I should have known something was up when dude turned out to be a bad kisser but noooooo, I just had to give him the benefit of the doubt. Ugh!
What's funny is something similar happened to me on Facebook. I bagged a chick who only had pics from the chest up. I get to her house and shorty not only weights 2x more than me, she was HELLA ugly! I chilled for like 5-t10 minutes then got the fcuk outta dodge! This is why in my Facebook Rules of Engagement I added the rule about checkin tagged pics, as it gives a more comprehensive view of who you are dealing with!
I've also heard the “he doesn't count” method of thinking. only problem is, he counts it and if he's a talker, then the entire block/campus/twitter community will know he smashed. Saying no is a lie. Saying he doesn't count is a copout. I definitely feel why you don't count some cats though hahahahaha!
I won't front either… Its happened b4 when “I got excted cause I wanted soo bad” (thats STILL hilarious!) Do believe that I went in for round 2 and hit a grand slam! Thats when the pressure is on, because you put up back 2 back duds and its curtains fellas!
Great read!
The ones that you cant watch minutes….but instead are down to counting PUMPS (or STROKES) instead are so pitiful you dont want to even use energy remembering their name LOL
I know I don't count on a few chicks list tea even me. But mostly because 1 I was a jerk 2 I bust fast. And not because I wanted it so bad but just because I could give two craps if they came or not. LOL so terrible I know but I mean hey I think Icount everything I remember.
The “he doesn't count” method is not a copout…lol…but if I can't remember it…then it didn't happen.

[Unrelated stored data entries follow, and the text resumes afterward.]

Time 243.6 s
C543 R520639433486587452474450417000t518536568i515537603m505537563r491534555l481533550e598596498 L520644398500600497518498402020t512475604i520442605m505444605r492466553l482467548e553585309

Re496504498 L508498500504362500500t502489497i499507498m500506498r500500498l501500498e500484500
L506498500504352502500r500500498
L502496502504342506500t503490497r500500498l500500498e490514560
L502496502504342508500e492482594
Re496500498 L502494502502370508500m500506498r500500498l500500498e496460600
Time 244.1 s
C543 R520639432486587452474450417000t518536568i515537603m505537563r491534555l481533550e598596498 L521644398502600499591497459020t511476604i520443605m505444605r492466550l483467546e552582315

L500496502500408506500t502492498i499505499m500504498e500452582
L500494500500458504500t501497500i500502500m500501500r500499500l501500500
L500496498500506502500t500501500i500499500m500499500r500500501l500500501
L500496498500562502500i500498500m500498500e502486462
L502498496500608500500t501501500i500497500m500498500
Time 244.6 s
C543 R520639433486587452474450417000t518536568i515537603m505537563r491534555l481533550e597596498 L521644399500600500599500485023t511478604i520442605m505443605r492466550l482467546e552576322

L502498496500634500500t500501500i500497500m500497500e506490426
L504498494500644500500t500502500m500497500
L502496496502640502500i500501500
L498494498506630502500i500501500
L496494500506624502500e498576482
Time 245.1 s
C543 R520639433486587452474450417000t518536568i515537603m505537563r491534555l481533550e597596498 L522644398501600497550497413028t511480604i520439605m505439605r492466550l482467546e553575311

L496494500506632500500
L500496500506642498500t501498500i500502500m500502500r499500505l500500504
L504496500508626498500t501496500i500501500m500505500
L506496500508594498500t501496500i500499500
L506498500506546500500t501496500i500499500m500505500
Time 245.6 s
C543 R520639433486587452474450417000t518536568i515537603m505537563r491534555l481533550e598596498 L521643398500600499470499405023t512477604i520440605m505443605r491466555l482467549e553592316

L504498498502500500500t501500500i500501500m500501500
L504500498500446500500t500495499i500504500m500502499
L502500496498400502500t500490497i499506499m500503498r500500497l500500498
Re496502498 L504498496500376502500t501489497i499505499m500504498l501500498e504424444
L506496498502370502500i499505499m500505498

So how did she react the first time when you “got excited” because she was a good one for letting you get a round two
I count them all: the good, the bad and the ugly! lol.
Hell yeah…
But it don't count
Which means it never happened
Thus, nothin to talk about
:-X
Ha Ha!!!
I remember this commander in the us navy I used to date. He always said to me ,”my daddy told me if you can't please your woman- man you ain't schitt.” Thats was one of the main things that stuck with him from a boy his daddy taught him.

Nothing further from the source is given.